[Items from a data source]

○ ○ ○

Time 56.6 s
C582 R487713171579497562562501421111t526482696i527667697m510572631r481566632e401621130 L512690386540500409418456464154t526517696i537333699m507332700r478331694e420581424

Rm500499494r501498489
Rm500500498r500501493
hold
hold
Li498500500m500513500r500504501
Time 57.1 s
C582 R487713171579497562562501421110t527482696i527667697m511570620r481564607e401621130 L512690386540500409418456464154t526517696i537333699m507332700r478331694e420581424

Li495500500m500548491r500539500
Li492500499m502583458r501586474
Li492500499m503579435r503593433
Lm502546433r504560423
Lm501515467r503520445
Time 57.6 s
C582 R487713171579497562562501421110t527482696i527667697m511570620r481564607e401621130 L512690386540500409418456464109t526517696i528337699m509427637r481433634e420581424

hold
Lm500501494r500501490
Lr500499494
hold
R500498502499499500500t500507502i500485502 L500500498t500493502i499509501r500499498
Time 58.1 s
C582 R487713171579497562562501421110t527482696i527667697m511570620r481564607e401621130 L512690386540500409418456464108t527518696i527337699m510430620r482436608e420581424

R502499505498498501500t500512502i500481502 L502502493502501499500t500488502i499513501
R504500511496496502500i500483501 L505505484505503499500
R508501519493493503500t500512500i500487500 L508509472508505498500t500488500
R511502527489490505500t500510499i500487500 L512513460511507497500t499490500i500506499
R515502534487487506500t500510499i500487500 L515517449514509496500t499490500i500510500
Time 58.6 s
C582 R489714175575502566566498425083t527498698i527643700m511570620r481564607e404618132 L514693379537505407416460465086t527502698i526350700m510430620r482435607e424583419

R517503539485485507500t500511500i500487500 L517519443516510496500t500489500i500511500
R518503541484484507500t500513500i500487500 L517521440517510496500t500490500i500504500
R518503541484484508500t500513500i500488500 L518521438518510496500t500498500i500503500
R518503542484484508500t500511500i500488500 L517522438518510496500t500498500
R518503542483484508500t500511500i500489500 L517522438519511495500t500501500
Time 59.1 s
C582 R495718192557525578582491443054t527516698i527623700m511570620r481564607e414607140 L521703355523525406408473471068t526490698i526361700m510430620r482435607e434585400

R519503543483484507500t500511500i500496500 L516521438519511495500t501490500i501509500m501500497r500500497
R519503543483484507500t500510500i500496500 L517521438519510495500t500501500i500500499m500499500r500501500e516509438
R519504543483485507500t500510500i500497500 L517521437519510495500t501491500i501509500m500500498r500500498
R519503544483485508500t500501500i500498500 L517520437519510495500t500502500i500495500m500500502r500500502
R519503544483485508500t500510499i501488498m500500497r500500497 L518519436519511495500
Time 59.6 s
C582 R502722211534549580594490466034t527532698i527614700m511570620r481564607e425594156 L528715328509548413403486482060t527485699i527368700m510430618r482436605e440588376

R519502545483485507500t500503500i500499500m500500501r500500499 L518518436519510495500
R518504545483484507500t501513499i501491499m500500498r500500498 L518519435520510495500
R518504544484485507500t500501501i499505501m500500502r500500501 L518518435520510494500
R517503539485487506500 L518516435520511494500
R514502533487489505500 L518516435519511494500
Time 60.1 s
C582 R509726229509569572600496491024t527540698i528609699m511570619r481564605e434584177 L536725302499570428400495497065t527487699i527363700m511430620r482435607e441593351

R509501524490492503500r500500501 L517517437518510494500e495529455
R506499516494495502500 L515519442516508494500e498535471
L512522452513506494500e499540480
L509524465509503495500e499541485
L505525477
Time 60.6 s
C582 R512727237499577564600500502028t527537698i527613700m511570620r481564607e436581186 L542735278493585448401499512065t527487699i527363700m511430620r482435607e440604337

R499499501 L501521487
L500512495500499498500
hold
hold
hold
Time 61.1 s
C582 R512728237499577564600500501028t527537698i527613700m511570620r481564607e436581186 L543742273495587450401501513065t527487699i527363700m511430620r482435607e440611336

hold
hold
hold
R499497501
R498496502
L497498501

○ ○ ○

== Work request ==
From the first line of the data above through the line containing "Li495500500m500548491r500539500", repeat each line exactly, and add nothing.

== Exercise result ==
Time 56.6 s
C582 R487713171579497562562501421111t526482696i527667697m510572631r481566632e401621130 L512690386540500409418456464154t526517696i537333699m507332700r478331694e420581424

Rm500499494r501498489
Rm500500498r500501493
hold
hold
Li498500500m500513500r500504501
Time 57.1 s
C582 R487713171579497562562501421110t527482696i527667697m511570620r481564607e401621130 L512690386540500409418456464154t526517696i537333699m507332700r478331694e420581424

Li495500500m500548491r500539500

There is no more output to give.